Talking to each other across the divide
Well, we’re in it now, folks. The political season is in full swing, and like a giant pendulum, our views, hopes, wishes and fears reach widely back and forth from one perspective to another.
One Saturday not too long ago, I joined about 30 other residents for an all-day workshop on a sensitive topic: Can we stretch out and talk to one another (like we used to do) across the political divide? If so, how do we begin, and is it worth doing in today’s hyperpolarized environment?
The answer was absolutely yes on all three counts.
Two volunteers with Better Angels, a bipartisan citizens’ movement dedicated to “unifying our divided nation,” offered the interactive skill-building workshop. Plumas Sierra Political Coalition sponsored the training and the Quincy Library meeting room was packed with everyday people, neighbors and friends who came with an earnest desire to reduce conflict and open channels of communication.
People admitted it, they felt some trepidation. Conversations on national issues today can easily flare up into anguished conflicts with no resolution in sight. One lady said everyone has made up their minds, and we have less and less time to communicate (meaningfully) with each other because of the speed of social media. She said the divisiveness has also hit our schools, and she’s concerned if we don’t raise awareness, do something, it’s only going to get worse.
Another said she wants and needs to get along with people at work where all kinds of perspectives are present, many of them just below the surface in communications.
I said a major problem is that we are all sensitized because so many issues have become deeply personal, so touchy and sensitive. It’s not that one view is right or wrong; it’s that our filter bubbles and confirmation bias have ballooned. I said everyone in this country is on their last nerve!
Some folks chuckled with agreement and nervous relief.
So where do we go from here?
The Better Angels facilitators, Donna Burgess and George Hoffecker, said humans have a basic need for reciprocity and to connect. The skills they would share that day were intended for situations where you want to have a connection with the other person; perhaps it’s someone you need to have a more positive relationship with. In that case, they outlined a way forward.
Choose your opportunities: With some people, it’s better to get along at the family event and not try to open a dialogue if you’re sure it will head south and quickly. But you can make a considered effort in other cases by understanding what typically goes wrong in these types of conversations.
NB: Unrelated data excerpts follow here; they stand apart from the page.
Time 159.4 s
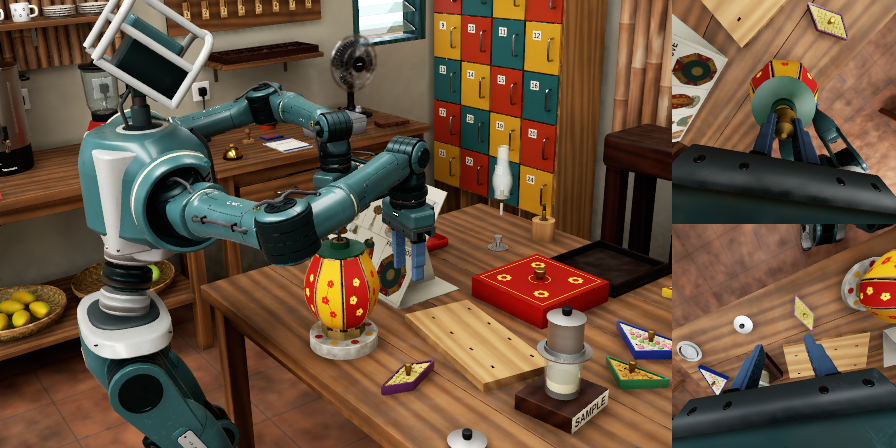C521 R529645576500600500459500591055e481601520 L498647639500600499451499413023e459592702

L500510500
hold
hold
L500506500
For instance, some types of questions and conversation openers can (obviously, or maybe not) lead to conflict. “Don’t challenge me” is also a message people put out when they want you to know they believe what they believe, so don’t bother them.
“No one likes to be told they’re wrong,” said one attendee.
Ask real, honest questions: Don’t come at folks with loaded, “gotcha” questions. Offer questions that show you are genuinely curious and want to understand their point of view. Let go of any “I just want to change you!” frustrations.
Build your listening skills: Listen actively, which means stop mentally formulating what you are going to say in reply before the other person has even finished what they are trying to say (we all do it). Work on paraphrasing back what you understand so the other person feels heard. Don’t critique what the other person says. Keep listening for a “Yes, that’s what I’m saying” message within the conversation.
A special caution: Don’t try to practice these kinds of dialog skills on the phone or online. Better Angels said those are already artificial settings. Remember, your intention is to connect and initially some buttons may be pushed (on either side). So think about it as you practice communicating: Do you intend to connect or do you intend to be “right?” Have these conversations in person.
Focus on respect: Everyone wants respect for his or her fundamental beliefs; look for common ground. Don’t react to “baiting” kinds of questions or comments. Let ideas arise; help fear to subside. Abandon assumptions that a shared set of facts are agreed upon. Let go of expectations that you can change someone’s core beliefs. Be patient. Over time, respect, openness and curiosity will elicit the same in return.
Look for commonality: If you’re totally in disagreement on an issue, it helps to acknowledge what the other person is saying, take a pause, then respectfully state your perspective and hopefully leave it at that. Remain polite; don’t just power on through with your points of view. People tend to just walk away, but we always have a choice. Mainly, keep looking for underlying commonality, areas that resonate with you and maybe even solutions you both can agree upon.
Final thoughts: The workshop exercises covered a lot more ground, and the role-playing activities were especially enlightening. The day went by quickly. By the end of it, everyone was working to let go of stereotypes in our thinking and practicing not reacting to provocative statements or outbursts. The facilitators congratulated the group for working on these challenging skills and said, “Above all, keep your sense of humor!”
Better Angels was founded in 2016 upon the inspiration of President Abraham Lincoln. In his first inaugural address in 1861, with the nation on the brink of civil war, he appealed to the “better angels of our nature.” The organization works to heal our polarized discourse and offers training for groups nationwide. (better-angels.org).